Analysis and further thoughts

This supplementary information is to help interpret the accounts and also some of my own reflections. 

 

Unrestricted money and reserves

 

How much have we got? £64,437, we have added an extra £3,682 to the reserves last year which is not that significant on income of £273,249

 

Sounds like quite a bit overall though? Not really, it would cover us for about 2.5 months if we lost any significant income streams and we also owe £244k loan we borrowed to do up the building.

 

How much would we like ideally? This does change from time to time but a rough rule of thumb is 6 months running costs which is ~£150k although to ensure more sustainability we should look to pay down the loan as soon as possible. Over the next 3-5 years if we can grow the reserves and reduce the loan through capital payments they might be at a similar level which would give us more financial stability. 

 

Ultimately the reserves are to further the objectives of the charity which means striking a balance between spending money doing stuff now and saving money to ensure any blips don't stop you doing stuff in the long term.
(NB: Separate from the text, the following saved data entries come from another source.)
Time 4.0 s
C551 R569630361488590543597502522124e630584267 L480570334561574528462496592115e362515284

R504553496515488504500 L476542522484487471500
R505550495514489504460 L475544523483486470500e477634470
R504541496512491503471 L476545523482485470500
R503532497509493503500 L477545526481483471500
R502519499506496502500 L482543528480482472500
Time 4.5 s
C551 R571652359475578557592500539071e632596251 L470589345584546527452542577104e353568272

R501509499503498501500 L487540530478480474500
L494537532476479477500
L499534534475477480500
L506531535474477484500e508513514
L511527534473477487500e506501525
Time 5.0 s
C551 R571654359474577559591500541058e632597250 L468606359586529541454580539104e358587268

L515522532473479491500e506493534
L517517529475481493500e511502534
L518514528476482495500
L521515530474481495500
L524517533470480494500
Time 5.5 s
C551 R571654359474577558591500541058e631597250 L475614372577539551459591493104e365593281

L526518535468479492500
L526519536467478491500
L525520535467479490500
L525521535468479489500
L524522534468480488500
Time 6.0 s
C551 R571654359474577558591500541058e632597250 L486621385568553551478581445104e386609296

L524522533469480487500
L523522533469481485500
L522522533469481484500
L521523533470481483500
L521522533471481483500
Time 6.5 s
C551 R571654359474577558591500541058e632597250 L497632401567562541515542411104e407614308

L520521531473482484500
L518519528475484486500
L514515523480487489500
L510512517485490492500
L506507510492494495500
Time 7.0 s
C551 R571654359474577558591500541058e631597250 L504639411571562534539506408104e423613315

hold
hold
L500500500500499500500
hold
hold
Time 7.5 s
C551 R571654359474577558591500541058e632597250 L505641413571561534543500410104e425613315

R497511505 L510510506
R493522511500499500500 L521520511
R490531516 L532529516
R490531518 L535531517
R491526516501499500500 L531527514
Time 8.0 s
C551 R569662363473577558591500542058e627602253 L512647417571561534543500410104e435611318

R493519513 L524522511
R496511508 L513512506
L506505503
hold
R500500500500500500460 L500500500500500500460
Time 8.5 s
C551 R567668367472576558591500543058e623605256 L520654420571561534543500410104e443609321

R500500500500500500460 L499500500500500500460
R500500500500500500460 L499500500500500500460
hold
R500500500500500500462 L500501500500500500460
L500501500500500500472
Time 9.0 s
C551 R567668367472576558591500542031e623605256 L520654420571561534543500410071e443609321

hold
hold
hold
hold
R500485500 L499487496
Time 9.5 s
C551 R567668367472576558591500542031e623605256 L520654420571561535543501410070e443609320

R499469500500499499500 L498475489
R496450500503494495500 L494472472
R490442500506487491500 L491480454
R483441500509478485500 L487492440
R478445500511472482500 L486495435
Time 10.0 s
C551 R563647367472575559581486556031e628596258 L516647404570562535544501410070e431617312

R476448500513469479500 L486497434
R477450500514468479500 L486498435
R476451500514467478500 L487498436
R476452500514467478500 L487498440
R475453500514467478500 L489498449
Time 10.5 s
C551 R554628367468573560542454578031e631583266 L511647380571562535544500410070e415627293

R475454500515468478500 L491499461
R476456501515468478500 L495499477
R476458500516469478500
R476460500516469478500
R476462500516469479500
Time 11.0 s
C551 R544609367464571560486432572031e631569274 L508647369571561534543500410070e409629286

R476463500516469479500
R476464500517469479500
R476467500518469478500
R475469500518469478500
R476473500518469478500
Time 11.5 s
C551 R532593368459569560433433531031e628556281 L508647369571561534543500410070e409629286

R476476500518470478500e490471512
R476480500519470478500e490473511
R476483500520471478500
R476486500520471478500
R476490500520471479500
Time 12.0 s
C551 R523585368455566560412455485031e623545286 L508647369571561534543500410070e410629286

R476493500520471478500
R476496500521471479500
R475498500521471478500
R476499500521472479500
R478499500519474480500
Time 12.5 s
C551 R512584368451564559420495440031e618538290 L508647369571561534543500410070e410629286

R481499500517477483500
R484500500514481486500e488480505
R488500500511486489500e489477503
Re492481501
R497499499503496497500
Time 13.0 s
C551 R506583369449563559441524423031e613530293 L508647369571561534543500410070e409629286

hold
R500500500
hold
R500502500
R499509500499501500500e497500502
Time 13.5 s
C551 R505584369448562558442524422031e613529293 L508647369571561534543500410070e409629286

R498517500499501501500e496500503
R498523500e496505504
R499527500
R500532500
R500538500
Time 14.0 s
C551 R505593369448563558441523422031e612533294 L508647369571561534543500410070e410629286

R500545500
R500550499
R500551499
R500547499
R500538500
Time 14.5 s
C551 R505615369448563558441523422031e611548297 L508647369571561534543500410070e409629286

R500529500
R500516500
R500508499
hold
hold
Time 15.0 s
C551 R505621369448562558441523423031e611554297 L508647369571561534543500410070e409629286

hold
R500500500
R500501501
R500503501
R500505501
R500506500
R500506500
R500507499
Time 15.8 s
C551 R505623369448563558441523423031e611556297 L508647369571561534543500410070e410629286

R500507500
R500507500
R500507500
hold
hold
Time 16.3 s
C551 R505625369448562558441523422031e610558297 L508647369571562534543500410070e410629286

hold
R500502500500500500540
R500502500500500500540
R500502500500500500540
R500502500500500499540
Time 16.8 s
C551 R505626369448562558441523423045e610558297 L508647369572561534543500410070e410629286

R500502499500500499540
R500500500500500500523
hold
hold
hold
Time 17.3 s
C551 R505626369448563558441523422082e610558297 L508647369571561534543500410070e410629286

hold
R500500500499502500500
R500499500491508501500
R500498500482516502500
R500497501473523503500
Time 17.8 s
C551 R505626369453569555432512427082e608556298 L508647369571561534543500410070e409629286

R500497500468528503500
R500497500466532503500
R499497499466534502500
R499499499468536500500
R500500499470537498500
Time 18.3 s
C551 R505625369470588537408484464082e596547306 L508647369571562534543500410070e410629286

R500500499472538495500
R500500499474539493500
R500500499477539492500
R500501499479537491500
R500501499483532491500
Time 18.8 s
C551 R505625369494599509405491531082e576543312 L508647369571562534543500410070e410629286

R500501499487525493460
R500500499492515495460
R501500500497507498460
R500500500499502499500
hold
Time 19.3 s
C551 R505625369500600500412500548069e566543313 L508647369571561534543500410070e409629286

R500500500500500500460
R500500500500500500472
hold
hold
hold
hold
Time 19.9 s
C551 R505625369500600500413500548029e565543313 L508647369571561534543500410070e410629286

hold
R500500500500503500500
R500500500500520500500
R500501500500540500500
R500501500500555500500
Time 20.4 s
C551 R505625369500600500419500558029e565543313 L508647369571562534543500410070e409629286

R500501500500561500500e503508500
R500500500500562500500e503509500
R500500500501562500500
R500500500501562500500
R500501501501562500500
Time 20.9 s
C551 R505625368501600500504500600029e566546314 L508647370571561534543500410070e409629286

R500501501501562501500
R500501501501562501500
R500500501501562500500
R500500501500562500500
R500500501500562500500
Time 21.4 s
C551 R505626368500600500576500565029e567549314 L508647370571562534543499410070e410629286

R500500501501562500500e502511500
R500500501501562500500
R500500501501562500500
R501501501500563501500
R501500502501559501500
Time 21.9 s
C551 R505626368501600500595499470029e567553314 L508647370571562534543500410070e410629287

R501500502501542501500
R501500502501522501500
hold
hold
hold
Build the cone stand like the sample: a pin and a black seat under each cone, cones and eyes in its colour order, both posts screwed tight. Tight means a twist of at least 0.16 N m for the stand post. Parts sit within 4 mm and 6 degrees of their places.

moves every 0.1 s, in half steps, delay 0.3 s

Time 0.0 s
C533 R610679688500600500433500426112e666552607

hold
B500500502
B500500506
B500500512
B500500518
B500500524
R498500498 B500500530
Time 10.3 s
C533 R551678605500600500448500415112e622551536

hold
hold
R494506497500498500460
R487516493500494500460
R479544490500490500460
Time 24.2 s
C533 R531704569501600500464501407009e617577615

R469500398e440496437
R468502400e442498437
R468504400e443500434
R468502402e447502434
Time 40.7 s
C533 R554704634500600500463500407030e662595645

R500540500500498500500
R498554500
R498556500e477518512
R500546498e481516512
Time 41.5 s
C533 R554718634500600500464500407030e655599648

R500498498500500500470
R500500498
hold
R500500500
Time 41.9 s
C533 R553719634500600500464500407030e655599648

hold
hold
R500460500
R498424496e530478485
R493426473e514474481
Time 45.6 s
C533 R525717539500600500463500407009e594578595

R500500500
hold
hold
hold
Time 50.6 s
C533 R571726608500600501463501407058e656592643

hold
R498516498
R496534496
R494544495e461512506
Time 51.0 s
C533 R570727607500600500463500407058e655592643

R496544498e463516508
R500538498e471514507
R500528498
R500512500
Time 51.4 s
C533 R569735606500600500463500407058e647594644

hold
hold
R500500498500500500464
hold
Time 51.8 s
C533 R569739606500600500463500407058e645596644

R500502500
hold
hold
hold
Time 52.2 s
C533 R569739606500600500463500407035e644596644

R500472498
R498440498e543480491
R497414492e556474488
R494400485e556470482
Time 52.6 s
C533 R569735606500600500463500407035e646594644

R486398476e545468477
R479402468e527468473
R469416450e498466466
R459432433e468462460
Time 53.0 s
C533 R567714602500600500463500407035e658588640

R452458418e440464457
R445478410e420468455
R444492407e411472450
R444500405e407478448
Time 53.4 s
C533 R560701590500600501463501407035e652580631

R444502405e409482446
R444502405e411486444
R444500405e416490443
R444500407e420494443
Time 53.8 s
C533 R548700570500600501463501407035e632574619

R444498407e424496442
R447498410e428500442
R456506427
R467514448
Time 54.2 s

It is not to stockpile cash and do nothing with but on the other hand running out of money can be incredibly disruptive and we want to avoid that.

 

What are the key take away figures from the Independent Examination?

 

We had income of  ~£273k which was ~£40k more than the year before

We now have ~£230k of value (balance sheet)

Of that ~£230k value, ~£64k is cash in the bank, £122k is the building value and ~£44k is project money

 

 

How much money did we get in and what did we spend it on?

 

So we know we got ~£40k more income than the previous year.

 

We had ~£50k more in grants this year, £14k more rental income and £13k more in Training income but no large donation like the previous year only £3,766 relating to gift aid from the previous years donation which is about what the overall profit was for the year

 

All the restricted income is within the 'charitable activities' section as the restrictions are usually by funders. 55% of the income was restricted which is higher than 44% in the previous year but this is merley a reflection of the grants like for like growth being significantly higher compared to the other unresricted streams growth. This is still much lower than a historical average well above 90% and we continue to work hard diversifying and growing non-grant income to become more sustainable in the long term.